How Estrogen Therapy Can Help Protect Your Heart
If you’re considering hormone therapy for your menopause symptoms, you may have some questions about heart health. The science around this subject is complex, but recent research has pointed to two important findings: First, estrogen does protect heart health under certain conditions. And second, the cardiovascular impact of hormone therapy depends largely on timing. Let’s explore the connection between estrogen and heart health.
Estrogen & Heart Health
As far back as the 1970s, researchers suspected that estrogen offered protection against cardiovascular disease. This was based on the simple observation that women (whose estrogen levels are higher) tend to develop heart disease about ten years later than men. This timing coincides with the menopausal transition, which causes estrogen levels to fall. Certain risk factors for heart disease (such as high blood pressure) also increase around the time of menopause.
Today, it’s widely accepted that estrogen offers cardiovascular benefits and that menopause can influence your heart health profile in complex ways. Here are some areas where we see this impact:
Hypertension
Blood vessels naturally constrict and dilate in the course of your daily life. When they’re constricted, your blood pressure rises. This is useful in certain situations (e.g. when it’s cold and you’re preserving vital heat), but it can be damaging to your heart and blood vessels if pressure remains high for an extended time.
Estrogen is a powerful vasodilator: It allows your blood vessels to relax, easing the burden on your circulatory system. This explains why women tend to have lower blood pressure than men before menopause, but experience a significant blood pressure increase during the menopause transition.
Atherosclerosis
When a person experiences stroke or heart attack, the underlying cause is often atherosclerosis: a narrowing and hardening of the blood vessels. Atherosclerosis happens when cholesterol—a type of fatty substance that circulates in your bloodstream—begins building up along the inner walls of your blood vessels. It gathers into hard plaques that prevent your blood vessels from flexing normally. Ultimately, a blood vessel can become completely obstructed or burst, causing catastrophic damage to the heart or brain.
Estrogen seems to reduce atherosclerosis by helping the body remove inflamed cells (a process called autophagy) which could otherwise grow into plaques. A wealth of scientific evidence shows that low levels of estrogen causes increased atherosclerosis.
Cardiac Fibrosis
Fibrosis is a biological process that can happen almost anywhere in the body. It refers to the formation of undesirable new tissue that can obstruct the normal functions of your organs. When fibrosis occurs in your heart, there is a buildup of proteins between the cardiac tissues that can contribute to many different forms of heart disease.
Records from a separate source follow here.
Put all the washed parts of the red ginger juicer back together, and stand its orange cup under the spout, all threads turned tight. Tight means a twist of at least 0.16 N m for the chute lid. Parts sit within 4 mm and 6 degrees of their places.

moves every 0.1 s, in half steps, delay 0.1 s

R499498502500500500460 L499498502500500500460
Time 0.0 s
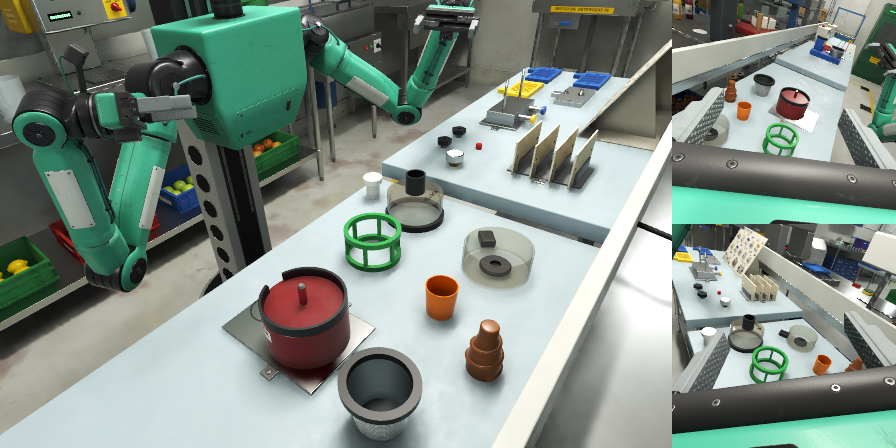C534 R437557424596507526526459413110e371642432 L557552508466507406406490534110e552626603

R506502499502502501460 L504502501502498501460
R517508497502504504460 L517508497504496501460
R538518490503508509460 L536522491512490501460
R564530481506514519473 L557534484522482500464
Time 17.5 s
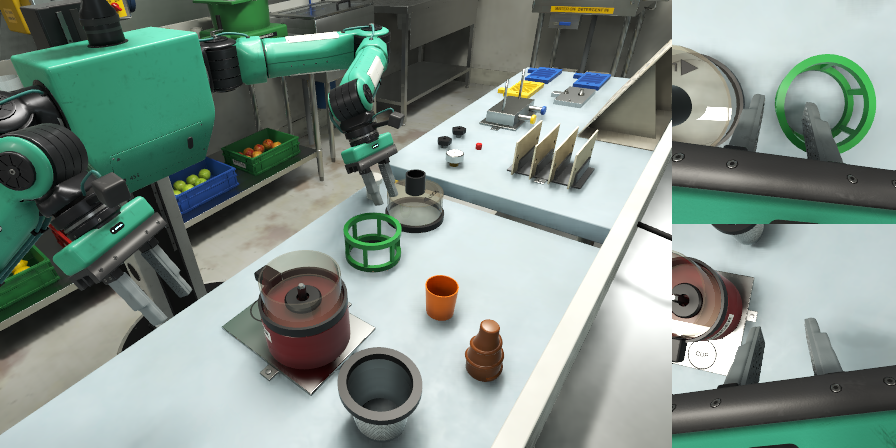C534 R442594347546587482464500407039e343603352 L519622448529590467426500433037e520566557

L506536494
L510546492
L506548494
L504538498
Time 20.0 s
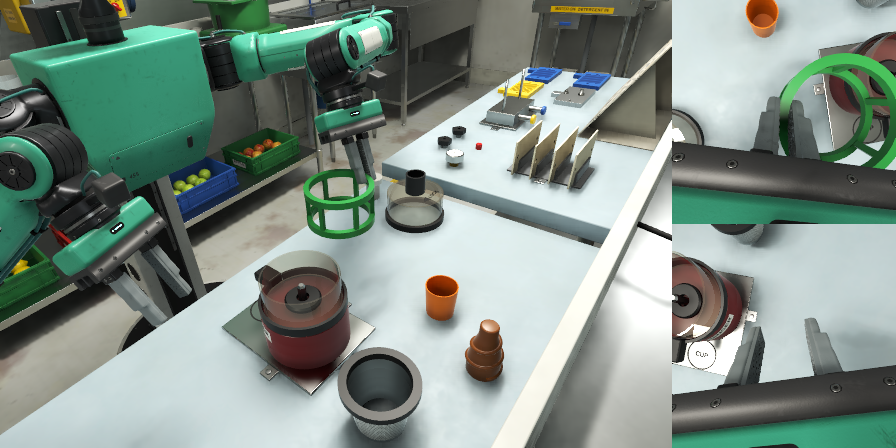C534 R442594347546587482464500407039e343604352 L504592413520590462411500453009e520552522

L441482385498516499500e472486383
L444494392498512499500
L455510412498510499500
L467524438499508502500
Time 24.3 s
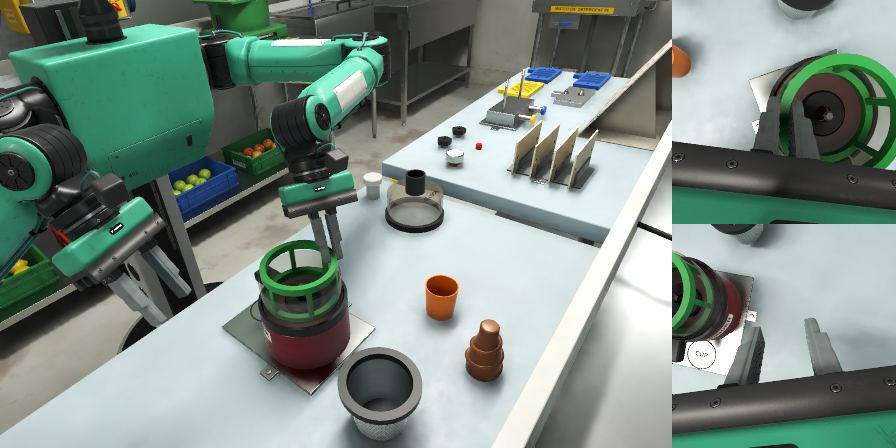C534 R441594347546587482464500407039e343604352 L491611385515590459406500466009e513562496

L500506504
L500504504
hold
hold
While research in this area is ongoing, estrogen seems to protect against fibrosis by preventing the formation of fibroblasts—cells that create the harmful proteins seen in fibrosis. Estrogen also seems to activate certain helpful genes in your heart tissues which ultimately prevent the fibrosis process from taking hold.
Oxidative Stress
The basic chemistry of living bodies requires a type of particle called reactive oxygen species (ROS). These are powerful, highly reactive molecules that play a critical role in normal metabolism, including in your heart and blood vessels. But ROS are a double-edged sword. When too many of them accumulate in your tissues, they can cause damage on the cellular level. This is called oxidative stress. In your cardiovascular system, it’s been linked to ischemia, hypertension, and heart failure.
Estrogen can help protect against oxidative stress. This action is twofold: First, it helps prevent the formation of ROS, nipping oxidative stress in the bud. And second, it acts as an ROS “scavenger,” sweeping up excess ROS molecules in the heart and blood vessels.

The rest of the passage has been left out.